When Can Models Learn From Explanations? A Formal Framework for
Understanding the Roles of Explanation Data
- URL: http://arxiv.org/abs/2102.02201v1
- Date: Wed, 3 Feb 2021 18:57:08 GMT
- Title: When Can Models Learn From Explanations? A Formal Framework for
Understanding the Roles of Explanation Data
- Authors: Peter Hase, Mohit Bansal
- Abstract summary: We study the circumstances under which explanations of individual data points can improve modeling performance.
We make use of three existing datasets with explanations: e-SNLI, TACRED, SemEval.
- Score: 84.87772675171412
- License: http://arxiv.org/licenses/nonexclusive-distrib/1.0/
- Abstract: Many methods now exist for conditioning model outputs on task instructions,
retrieved documents, and user-provided explanations and feedback. Rather than
relying solely on examples of task inputs and outputs, these approaches allow
for valuable additional data to be used in modeling with the purpose of
improving model correctness and aligning learned models with human priors.
Meanwhile, a growing body of evidence suggests that some language models can
(1) store a large amount of knowledge in their parameters, and (2) perform
inference over tasks in unstructured text to solve new tasks at test time.
These results raise the possibility that, for some tasks, humans cannot explain
to a model any more about the task than it already knows or could infer on its
own. In this paper, we study the circumstances under which explanations of
individual data points can (or cannot) improve modeling performance.
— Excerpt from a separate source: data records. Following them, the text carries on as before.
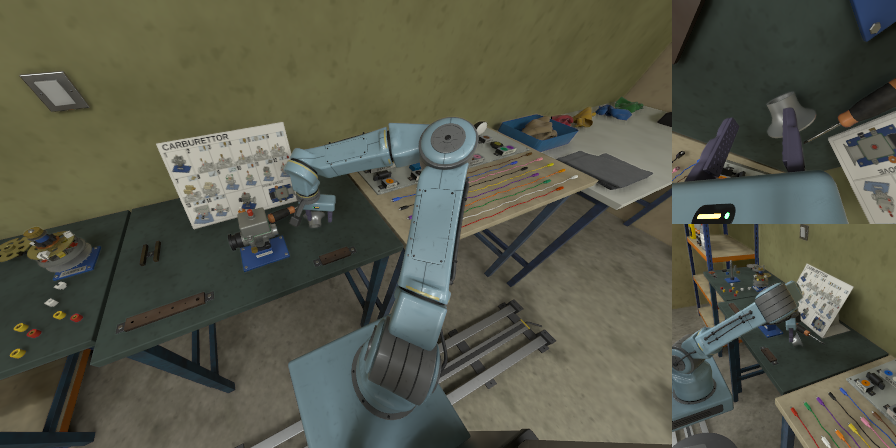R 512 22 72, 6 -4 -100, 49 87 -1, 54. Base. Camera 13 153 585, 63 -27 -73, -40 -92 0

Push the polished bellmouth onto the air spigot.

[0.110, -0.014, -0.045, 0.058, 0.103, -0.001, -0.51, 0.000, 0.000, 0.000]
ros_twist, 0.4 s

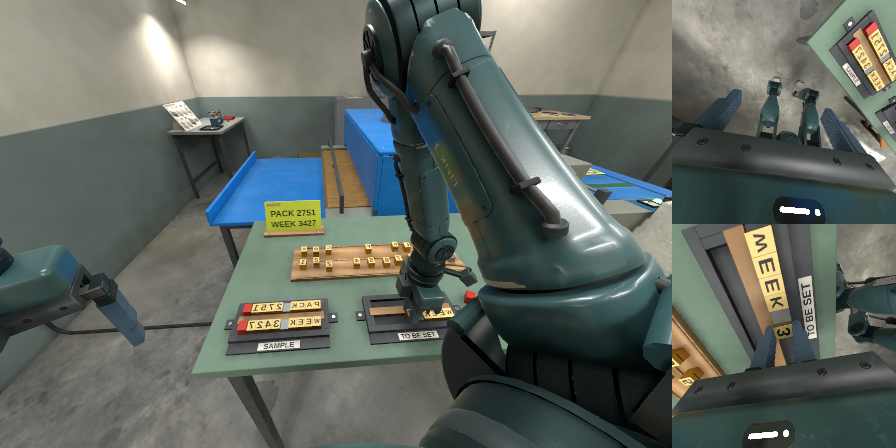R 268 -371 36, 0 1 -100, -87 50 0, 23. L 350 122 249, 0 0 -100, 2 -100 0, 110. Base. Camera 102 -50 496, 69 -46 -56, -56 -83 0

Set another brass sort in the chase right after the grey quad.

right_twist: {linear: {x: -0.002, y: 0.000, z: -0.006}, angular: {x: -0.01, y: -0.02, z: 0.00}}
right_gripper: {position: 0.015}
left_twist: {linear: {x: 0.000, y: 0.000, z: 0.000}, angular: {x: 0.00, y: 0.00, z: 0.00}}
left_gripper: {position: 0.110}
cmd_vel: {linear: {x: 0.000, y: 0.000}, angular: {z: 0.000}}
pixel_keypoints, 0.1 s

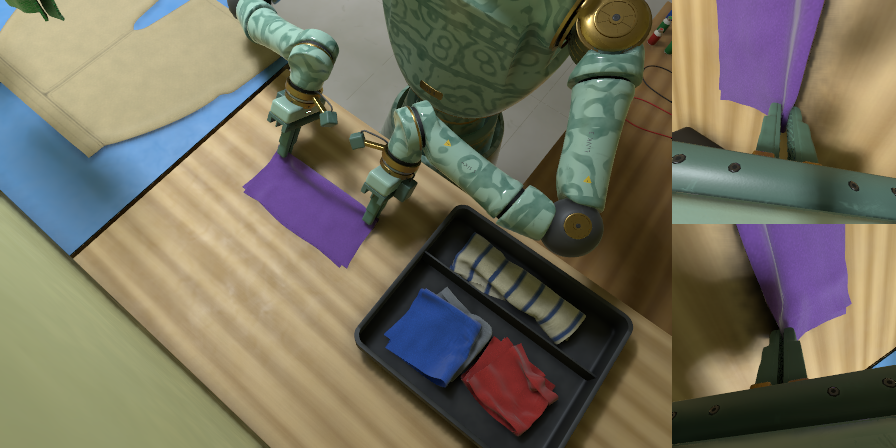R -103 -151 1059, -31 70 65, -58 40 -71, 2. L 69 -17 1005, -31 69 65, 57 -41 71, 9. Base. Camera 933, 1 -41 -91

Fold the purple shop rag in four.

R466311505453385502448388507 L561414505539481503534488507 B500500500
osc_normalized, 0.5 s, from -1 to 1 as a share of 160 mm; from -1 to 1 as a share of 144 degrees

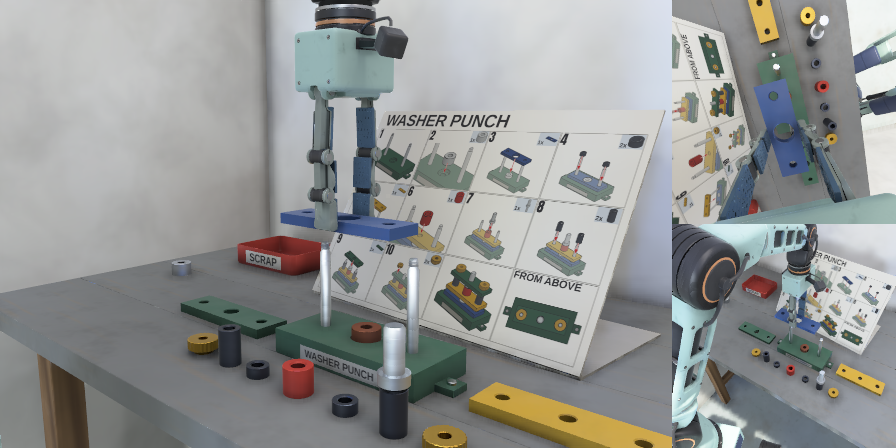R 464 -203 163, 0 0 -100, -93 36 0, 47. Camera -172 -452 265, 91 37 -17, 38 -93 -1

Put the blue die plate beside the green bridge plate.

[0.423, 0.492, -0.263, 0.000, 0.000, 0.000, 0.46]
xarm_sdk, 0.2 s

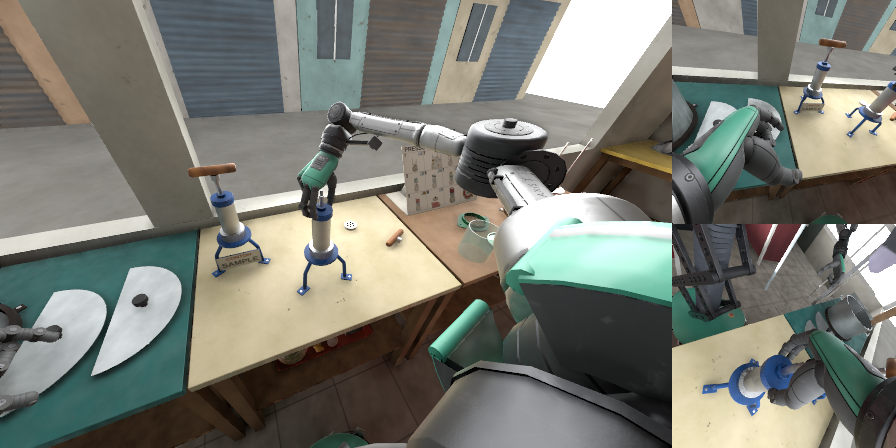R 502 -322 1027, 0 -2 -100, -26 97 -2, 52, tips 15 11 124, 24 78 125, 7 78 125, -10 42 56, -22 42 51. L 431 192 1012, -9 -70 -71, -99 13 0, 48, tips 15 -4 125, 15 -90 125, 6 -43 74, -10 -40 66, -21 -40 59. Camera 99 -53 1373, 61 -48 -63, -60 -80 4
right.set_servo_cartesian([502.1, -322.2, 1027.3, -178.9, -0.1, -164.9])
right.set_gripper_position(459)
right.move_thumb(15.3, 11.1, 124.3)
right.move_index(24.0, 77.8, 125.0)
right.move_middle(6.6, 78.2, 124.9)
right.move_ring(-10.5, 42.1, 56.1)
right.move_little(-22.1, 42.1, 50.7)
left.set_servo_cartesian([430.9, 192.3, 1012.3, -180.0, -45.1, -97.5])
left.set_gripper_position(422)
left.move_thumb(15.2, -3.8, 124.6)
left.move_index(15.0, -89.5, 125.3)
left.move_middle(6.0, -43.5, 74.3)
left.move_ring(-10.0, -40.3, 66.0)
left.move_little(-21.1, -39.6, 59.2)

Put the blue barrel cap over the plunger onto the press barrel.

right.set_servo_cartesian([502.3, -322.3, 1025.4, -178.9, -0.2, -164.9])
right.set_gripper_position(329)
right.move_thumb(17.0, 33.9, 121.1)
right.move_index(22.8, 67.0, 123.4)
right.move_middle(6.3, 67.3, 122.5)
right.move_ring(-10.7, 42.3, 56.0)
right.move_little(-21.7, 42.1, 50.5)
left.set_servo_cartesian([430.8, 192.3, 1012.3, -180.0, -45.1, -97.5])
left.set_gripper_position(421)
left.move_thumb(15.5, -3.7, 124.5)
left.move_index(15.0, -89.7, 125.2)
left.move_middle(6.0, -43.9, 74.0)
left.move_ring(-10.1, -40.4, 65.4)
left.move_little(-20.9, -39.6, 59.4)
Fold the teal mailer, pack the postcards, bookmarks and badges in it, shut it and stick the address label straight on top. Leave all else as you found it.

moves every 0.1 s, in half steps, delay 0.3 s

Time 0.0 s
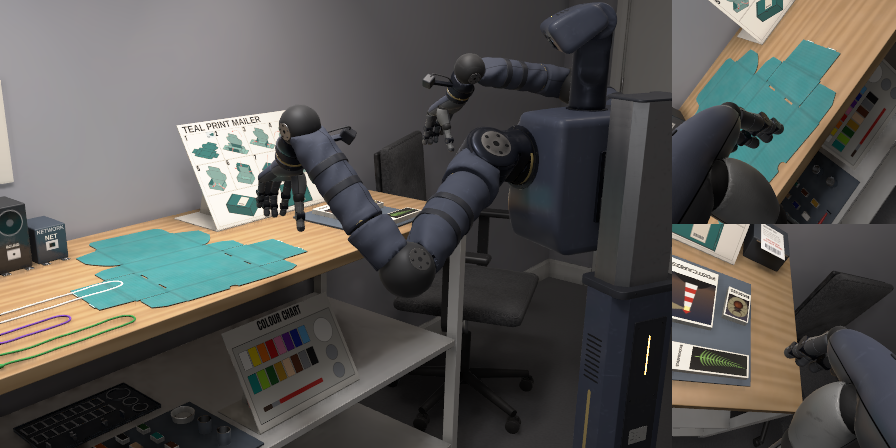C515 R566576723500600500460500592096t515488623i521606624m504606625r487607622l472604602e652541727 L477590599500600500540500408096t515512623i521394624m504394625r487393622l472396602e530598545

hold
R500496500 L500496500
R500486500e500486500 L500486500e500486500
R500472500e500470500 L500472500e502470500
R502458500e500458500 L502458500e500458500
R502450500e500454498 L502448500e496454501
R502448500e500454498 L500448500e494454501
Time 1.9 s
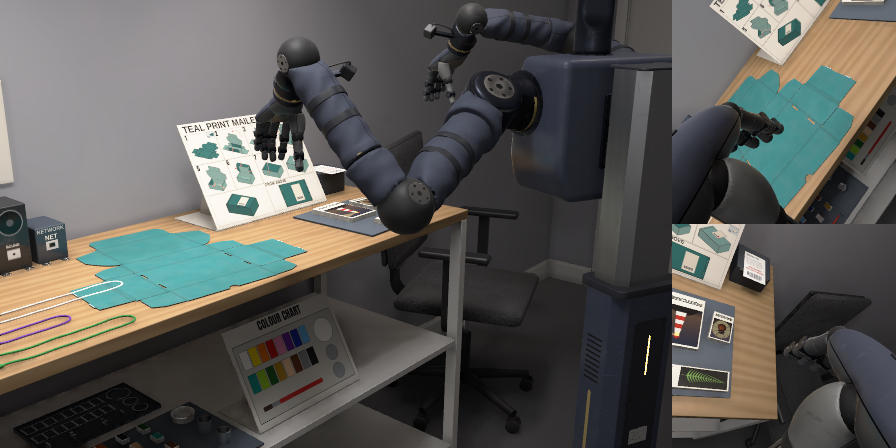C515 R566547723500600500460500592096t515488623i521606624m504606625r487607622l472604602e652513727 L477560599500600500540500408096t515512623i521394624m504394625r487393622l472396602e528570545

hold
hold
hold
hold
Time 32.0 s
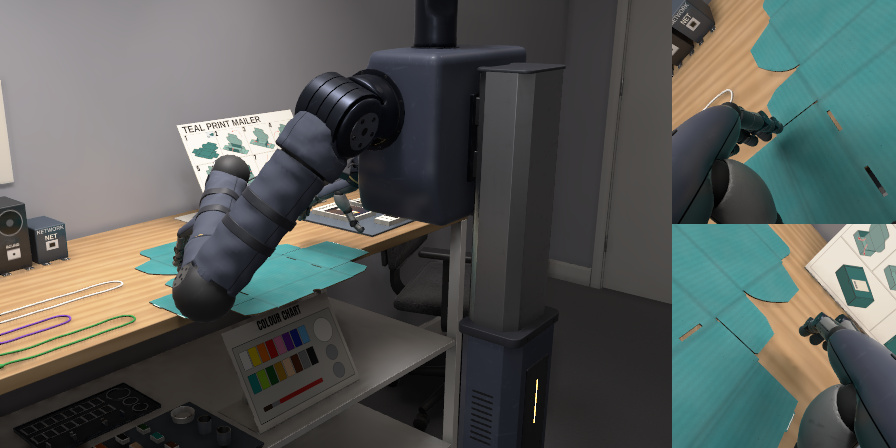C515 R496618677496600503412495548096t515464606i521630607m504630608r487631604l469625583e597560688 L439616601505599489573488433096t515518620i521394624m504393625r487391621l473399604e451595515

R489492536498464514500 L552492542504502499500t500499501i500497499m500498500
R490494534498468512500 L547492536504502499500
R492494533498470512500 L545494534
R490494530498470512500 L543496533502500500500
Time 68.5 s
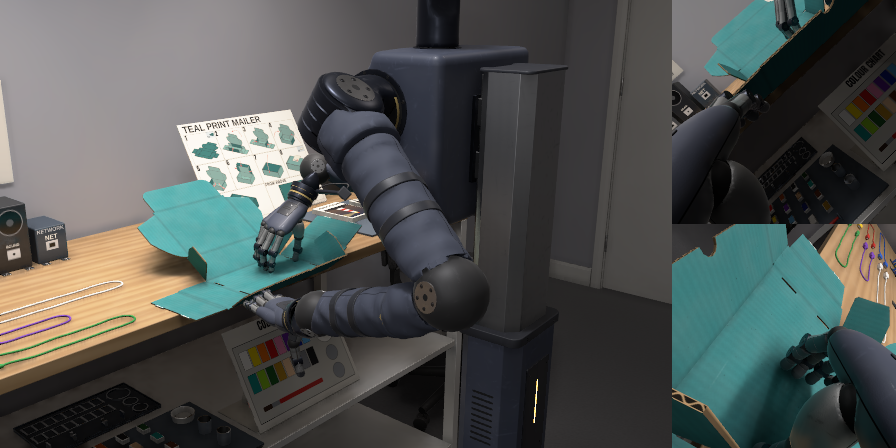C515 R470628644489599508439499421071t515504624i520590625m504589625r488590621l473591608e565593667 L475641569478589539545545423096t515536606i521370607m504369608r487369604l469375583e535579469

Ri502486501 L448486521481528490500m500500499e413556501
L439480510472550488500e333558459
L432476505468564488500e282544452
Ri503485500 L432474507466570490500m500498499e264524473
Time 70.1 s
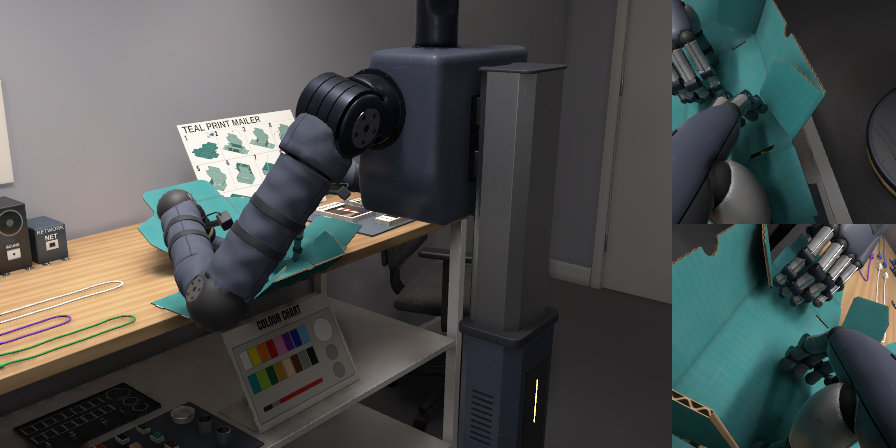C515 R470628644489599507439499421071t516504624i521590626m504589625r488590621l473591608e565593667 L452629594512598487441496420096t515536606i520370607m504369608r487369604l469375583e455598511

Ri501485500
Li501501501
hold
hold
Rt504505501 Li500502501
In order
to carefully control important properties of the data and explanations, we
introduce a synthetic dataset for experiments, and we also make use of three
existing datasets with explanations: e-SNLI, TACRED, SemEval. We first give a
formal framework for the available modeling approaches, in which explanation
data can be used as model inputs, as labels, or as a prior. After arguing that
the most promising role for explanation data is as model inputs, we propose to
use a retrieval-based method and show that it solves our synthetic task with
accuracies upwards of 95%, while baselines without explanation data achieve
below 65% accuracy. We then identify properties of datasets for which
retrieval-based modeling fails. With the three existing datasets, we find no
improvements from explanation retrieval. Drawing on our findings from our
synthetic task, we suggest that at least one of six preconditions for
successful modeling fails to hold with these datasets.